They were in the doorway when Caitlyn pulled back, cheeks flush.
“Hold on, I thought you said… uh, that we were… in these worlds…?”
“Cait,” Vi interrupted with a smile, “You were in all of them.”
“Yes, right, but then did you not… ah…”
“No, they weren’t you.”
“Oh. I’d thought maybe… well I tried not to think about it all that much.”
“Not jealous, are you?”
“No, no, that would be silly,” Caitlyn scoffed as she undid her bun, catching her breath at the same time. Her hair tumbled past her shoulders like a waterfall. “We’re talking about you experiencing something so vastly mind-boggling and life-altering. I mean, you went through such a transformative-” Caitlyn paused. “Why in the world are you giving me that look now?”
Vi laughed. “Because you babble, and I love every second of it.”
Caitlyn frowned. “I don’t babble.”
Vi grabbed her hand and pulled her toward the bed. “Yeah, yeah, we can go back to the mind-bending shit later, can’t we?”
Caitlyn stuttered, fixated on her lips and distracted by Vi’s hand on the small of her back. “Well, yes, are you sure you’re-”
Vi kissed her again. Not a kiss you gave someone you didn’t really know, where clumsiness was erotic because it meant the beginning of something new, but a kiss where everything fell into place, because it wasn’t new but it was still exciting. Because the years hadn’t tempered their hunger; if anything, the hunger felt deeper now.
There was so much behind every flick of tongue and smile. There were old memories and senses getting awakened every second, like the smell of Caitlyn’s untied hair reminding Vi of their first shower together. Of gentle, caring hands on fresh wounds, of kisses against wet skin and exhausted muscles.
Or Caitlyn’s timid smile when she took off her eyepatch. It wasn’t always easy for her and she didn’t always do it. The scar was bumpy, the skin around it pinched, and despite the prosthetic, she preferred daily life with the eyepatch.

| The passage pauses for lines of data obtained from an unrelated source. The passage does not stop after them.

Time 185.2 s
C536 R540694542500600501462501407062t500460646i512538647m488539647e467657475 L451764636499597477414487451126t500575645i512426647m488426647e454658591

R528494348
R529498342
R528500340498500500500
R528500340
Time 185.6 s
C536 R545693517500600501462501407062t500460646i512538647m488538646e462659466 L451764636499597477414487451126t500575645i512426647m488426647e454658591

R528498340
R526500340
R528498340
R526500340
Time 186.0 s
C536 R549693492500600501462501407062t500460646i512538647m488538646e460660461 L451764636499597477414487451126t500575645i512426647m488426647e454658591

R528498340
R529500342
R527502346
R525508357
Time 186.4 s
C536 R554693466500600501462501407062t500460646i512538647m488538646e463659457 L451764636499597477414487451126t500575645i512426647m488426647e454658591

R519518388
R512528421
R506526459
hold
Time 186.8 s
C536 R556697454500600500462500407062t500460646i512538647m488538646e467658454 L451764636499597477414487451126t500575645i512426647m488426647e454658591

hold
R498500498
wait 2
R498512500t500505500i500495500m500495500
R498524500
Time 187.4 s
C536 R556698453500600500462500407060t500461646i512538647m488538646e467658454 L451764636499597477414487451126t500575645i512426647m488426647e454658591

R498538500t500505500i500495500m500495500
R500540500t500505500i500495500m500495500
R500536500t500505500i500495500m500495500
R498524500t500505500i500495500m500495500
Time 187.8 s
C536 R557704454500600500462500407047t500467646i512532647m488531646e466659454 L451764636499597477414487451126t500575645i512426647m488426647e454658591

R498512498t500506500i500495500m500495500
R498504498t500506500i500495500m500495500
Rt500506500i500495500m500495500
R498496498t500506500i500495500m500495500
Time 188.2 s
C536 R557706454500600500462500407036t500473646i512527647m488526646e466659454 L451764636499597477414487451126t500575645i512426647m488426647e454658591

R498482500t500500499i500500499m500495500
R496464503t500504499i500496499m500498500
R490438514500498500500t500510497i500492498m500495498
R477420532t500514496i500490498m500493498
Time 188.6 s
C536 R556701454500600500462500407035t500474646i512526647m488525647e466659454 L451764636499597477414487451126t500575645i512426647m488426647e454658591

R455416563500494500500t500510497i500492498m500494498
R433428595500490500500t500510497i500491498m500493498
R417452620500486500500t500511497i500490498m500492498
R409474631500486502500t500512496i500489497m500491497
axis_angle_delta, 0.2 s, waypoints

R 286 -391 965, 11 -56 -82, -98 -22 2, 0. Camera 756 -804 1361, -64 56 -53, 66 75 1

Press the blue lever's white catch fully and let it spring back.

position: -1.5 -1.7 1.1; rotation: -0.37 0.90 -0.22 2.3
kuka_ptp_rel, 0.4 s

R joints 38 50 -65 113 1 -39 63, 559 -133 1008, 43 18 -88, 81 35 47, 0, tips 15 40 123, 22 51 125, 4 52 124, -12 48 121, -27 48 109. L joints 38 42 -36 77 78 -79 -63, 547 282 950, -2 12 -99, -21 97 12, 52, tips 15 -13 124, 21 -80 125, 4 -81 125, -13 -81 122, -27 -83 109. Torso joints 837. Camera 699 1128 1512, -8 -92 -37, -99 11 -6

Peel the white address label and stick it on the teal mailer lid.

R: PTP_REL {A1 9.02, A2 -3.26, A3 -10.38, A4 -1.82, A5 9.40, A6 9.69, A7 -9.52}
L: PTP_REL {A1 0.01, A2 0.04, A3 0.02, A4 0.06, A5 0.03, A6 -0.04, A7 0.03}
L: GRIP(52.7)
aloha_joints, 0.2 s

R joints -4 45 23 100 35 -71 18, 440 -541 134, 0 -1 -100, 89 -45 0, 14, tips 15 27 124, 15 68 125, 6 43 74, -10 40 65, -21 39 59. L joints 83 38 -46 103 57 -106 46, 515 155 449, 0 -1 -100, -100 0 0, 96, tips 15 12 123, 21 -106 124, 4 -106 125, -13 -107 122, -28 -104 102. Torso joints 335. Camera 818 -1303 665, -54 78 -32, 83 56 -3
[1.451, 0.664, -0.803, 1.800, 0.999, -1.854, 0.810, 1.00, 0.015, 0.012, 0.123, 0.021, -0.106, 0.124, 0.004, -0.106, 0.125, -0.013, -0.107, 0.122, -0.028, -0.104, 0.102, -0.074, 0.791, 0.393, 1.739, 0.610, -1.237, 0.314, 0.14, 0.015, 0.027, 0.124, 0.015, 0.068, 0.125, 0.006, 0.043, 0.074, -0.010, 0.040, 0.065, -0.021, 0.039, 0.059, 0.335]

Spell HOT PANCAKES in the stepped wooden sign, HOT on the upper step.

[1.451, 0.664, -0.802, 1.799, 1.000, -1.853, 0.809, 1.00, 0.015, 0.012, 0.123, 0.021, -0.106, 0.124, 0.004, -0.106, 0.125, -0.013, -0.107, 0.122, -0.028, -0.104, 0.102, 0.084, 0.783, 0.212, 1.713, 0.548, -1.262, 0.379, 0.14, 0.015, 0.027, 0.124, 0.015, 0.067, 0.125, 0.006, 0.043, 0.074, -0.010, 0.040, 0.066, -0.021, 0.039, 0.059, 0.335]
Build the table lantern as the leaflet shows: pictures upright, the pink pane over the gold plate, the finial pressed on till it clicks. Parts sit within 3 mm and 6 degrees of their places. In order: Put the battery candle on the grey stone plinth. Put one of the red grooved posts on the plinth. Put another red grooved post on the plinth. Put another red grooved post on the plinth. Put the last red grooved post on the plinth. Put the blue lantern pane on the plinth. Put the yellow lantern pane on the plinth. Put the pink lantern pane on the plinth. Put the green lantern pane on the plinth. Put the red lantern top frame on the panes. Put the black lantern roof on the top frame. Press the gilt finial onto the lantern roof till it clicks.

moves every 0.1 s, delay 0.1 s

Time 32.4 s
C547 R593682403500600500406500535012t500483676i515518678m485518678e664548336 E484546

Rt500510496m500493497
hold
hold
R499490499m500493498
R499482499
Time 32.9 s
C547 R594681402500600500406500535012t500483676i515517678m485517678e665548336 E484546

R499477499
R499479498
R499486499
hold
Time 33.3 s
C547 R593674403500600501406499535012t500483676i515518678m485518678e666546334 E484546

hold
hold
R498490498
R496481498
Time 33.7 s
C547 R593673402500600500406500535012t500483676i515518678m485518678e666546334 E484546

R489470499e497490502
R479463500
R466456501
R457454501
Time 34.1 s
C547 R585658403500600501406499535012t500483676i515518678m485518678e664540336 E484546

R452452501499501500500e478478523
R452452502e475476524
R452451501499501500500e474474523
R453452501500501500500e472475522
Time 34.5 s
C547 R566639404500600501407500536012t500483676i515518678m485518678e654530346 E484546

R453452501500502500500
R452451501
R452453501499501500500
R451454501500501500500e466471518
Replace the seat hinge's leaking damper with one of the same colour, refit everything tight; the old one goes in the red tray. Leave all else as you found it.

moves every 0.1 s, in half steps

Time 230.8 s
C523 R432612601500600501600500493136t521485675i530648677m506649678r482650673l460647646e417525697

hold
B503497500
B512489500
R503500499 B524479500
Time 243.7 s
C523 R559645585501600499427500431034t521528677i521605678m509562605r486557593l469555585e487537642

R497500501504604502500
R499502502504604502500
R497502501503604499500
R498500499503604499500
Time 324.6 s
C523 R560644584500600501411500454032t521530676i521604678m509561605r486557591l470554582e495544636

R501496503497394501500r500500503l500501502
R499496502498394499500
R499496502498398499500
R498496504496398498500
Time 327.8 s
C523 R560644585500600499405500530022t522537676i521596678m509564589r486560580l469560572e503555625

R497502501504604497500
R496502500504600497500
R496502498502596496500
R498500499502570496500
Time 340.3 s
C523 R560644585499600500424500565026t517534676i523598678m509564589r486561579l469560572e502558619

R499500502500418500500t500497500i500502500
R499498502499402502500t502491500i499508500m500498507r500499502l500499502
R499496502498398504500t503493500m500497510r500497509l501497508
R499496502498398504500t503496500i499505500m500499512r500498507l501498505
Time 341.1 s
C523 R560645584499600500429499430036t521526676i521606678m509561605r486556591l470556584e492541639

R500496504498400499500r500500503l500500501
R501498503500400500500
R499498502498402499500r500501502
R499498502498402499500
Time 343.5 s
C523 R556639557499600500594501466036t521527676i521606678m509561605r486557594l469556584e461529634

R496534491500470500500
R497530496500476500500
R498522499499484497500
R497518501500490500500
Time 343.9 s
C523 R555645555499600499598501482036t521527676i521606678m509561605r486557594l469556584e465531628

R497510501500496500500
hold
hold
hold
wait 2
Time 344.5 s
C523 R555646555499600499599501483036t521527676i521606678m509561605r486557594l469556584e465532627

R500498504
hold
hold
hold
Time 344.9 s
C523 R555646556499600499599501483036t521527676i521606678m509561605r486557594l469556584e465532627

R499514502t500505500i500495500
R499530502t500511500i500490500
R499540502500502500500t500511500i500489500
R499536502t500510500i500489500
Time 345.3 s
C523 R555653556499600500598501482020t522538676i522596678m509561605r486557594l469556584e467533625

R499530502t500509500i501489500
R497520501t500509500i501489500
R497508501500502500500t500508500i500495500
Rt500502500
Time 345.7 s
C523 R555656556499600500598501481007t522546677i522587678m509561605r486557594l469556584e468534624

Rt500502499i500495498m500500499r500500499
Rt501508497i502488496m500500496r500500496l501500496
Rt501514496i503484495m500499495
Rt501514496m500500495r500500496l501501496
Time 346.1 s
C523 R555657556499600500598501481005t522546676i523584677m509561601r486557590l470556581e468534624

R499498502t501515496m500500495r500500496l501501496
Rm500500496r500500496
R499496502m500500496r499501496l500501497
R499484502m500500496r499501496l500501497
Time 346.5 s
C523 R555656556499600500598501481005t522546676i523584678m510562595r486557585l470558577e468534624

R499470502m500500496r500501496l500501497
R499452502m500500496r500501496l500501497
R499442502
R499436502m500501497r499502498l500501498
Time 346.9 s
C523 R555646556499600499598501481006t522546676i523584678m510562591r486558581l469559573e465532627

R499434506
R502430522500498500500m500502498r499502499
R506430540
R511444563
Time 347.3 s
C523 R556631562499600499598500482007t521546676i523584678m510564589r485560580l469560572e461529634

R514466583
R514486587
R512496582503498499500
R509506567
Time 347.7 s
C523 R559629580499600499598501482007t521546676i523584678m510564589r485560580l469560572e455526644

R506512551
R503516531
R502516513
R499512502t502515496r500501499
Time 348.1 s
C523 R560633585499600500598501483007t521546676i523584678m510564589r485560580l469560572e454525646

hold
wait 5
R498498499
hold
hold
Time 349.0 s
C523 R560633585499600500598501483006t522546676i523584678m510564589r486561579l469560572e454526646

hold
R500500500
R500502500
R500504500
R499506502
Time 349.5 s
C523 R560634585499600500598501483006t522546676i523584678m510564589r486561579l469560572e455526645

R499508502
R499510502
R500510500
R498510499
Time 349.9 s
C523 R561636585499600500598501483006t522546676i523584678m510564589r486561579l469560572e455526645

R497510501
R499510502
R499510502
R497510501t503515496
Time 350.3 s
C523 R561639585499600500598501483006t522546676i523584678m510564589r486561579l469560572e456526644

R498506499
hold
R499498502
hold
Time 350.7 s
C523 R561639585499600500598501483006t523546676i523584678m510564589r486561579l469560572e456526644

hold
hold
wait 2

She’d tried the newfangled tech before it, taken the meds she needed to ensure her body didn’t reject it, but then the headaches had started, debilitating and relentless, until finally Caitlyn had been through with it all.
“Unless that would look unattractive to you, because obviously you do see me more than I-”
“Cait,” Vi had whispered, “I just want you to wake up with a smile again.”
“Well, with a face like yours on the pillow next to mine… that’s easy.”
All of it to say, Vi kissed the woman she loved like they’d spent months apart, because it sure as hell felt like it in her bones.
They fell into bed and it wasn’t long before the sheets bunched on the floor; before the pillows were tossed to the side.
Vi felt selfish for a while, nearly begging Caitlyn to wrap her thighs around her head. To smother her in her taste and smell. She needed it viscerally. Caitlyn obliged even if the words hadn’t been explicit. She knew her tells by now. Knew that look in her eyes and, well—
She needed her mouth badly too.
Much later, in the hush of the night, as they lay awake naked and spent in each other’s arms, Vi couldn’t wipe the smile off her face.
“That line to your liking then?”
Caitlyn chuckled, turning her head to kiss her breastbone. “Which one? I recall several.”
“Told you I needed practice.”
“If that was practice, I think the main event might send me into an anomaly.”
Vi let out a laugh, completely in love. Caitlyn shifted to look at her, listening to her favorite sound with the sweetest smile.
“You’ve completely taken over me,” she said, almost to herself.
“That a good thing?” Vi asked, reaching up to brush Caitlyn’s hair behind her ear.
“Like the wisteria on the walls of the house. You make everything much nicer, darling.”
“You’re on a roll.”
“Well, I had plenty of time to brush up on my lines.”
“Hm, I was a bit busy.”
Caitlyn kissed up her neck and then husked, “Be busier now.”
Vi felt a blush creep on her cheeks. Damn. Yes. She turned her head and kissed her deeply, shifting to be on top, amused when Caitlyn pushed her off and wrestled to be back on top herself, and then not laughing so much when Caitlyn kissed her way down her chest, her abs, tender and very eager.
“Allow me,” she purred, and then Vi was busy indeed, her hands lost in Caitlyn’s hair and her thoughts wiped clean.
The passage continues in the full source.